The Hebrew point HOLAM combines in two different ways with the Hebrew letter VAV. In the first combination, known as Holam Male, the VAV is not pronounced as a consonant, and HOLAM and VAV together serve as the vowel associated with the preceding consonant. In the second combination, known as Vav Haluma, the HOLAM is the vowel of a consonantal VAV. In high quality typography Holam Male is distinguished from Vav Haluma: Holam Male is written with the HOLAM dot above the right side or above the centre of VAV; and Vav Haluma is written with HOLAM above the top left of VAV. The distinction is clear and significant in some texts, dating from the 10th century CE to the present day. In modern printing, the distinction is made in biblical and liturgical texts, in poetry, and in educational materials; indeed in general where it is important to indicate the exact pronunciation of words which may not be familiar to readers. Normally the only graphical difference is in the relative positions of the VAV and HOLAM glyphs; occasionally small differences in one or other of the glyphs are also seen. See the samples in the figures below. But in less exacting typography Holam Male and Vav Haluma are not distinguished, and usually both rendered with the HOLAM dot above the centre of VAV. Holam Male is very common in pointed Hebrew texts; Vav Haluma is much less common, especially in modern Hebrew.
Note carefully that this is not a proposal to encode a phonetic distinction which is not made graphically. Rather, it is a proposal to encode a graphical distinction with a 1000 year history.

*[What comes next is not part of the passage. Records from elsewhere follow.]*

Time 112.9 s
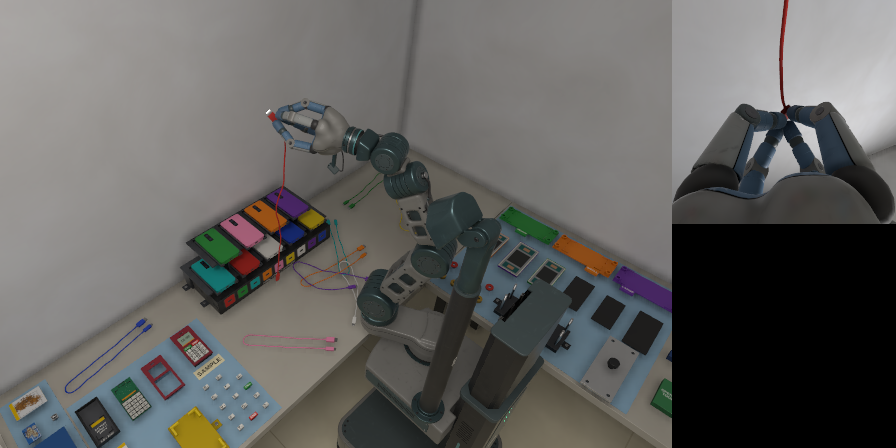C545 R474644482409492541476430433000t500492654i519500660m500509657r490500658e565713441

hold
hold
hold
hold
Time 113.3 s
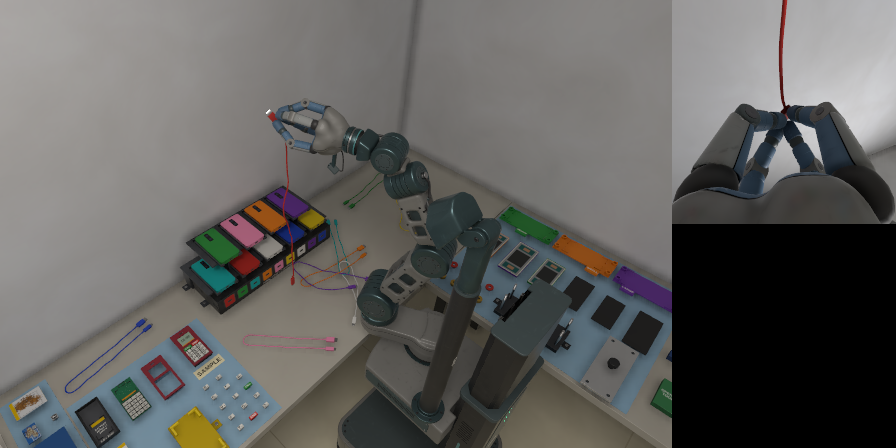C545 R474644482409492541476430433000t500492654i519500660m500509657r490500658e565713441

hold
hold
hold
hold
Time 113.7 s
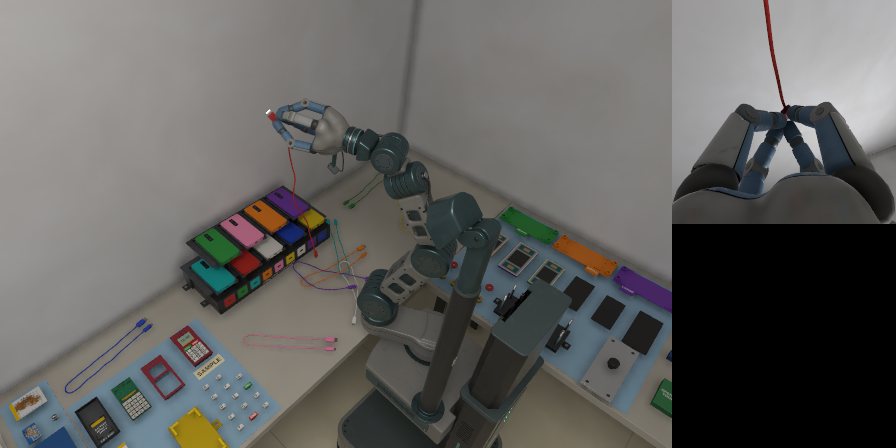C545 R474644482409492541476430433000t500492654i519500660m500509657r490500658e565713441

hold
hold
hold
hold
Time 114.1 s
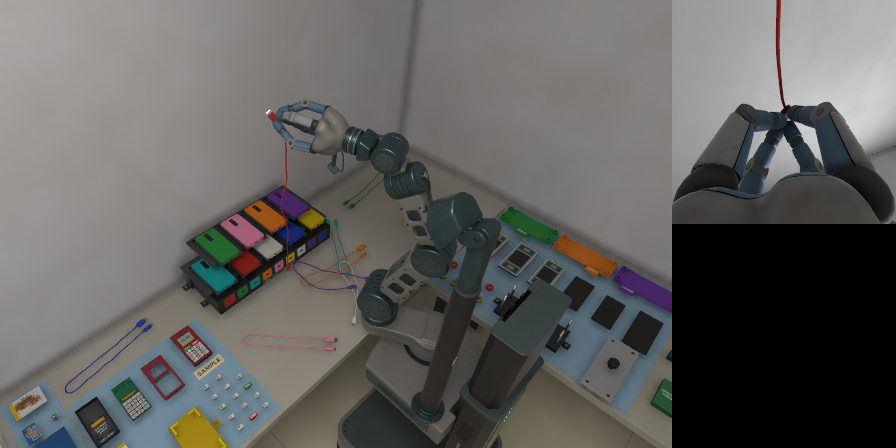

This graphical distinction is made in a significant minority of modern texts, and it must be made when the phonetic distinction needs to be indicated unambiguously.
Unicode does not currently specify how to distinguish between Holam Male, Vav Haluma, and the
undifferentiated combination. Several different ways have been used in
existing texts,
or recommended for use with Unicode Hebrew fonts. To avoid
proliferation of ad hoc
solutions, it is proposed here that the UTC indicate its approval of
the specific representations proposed here.
For further details, see the separate background document.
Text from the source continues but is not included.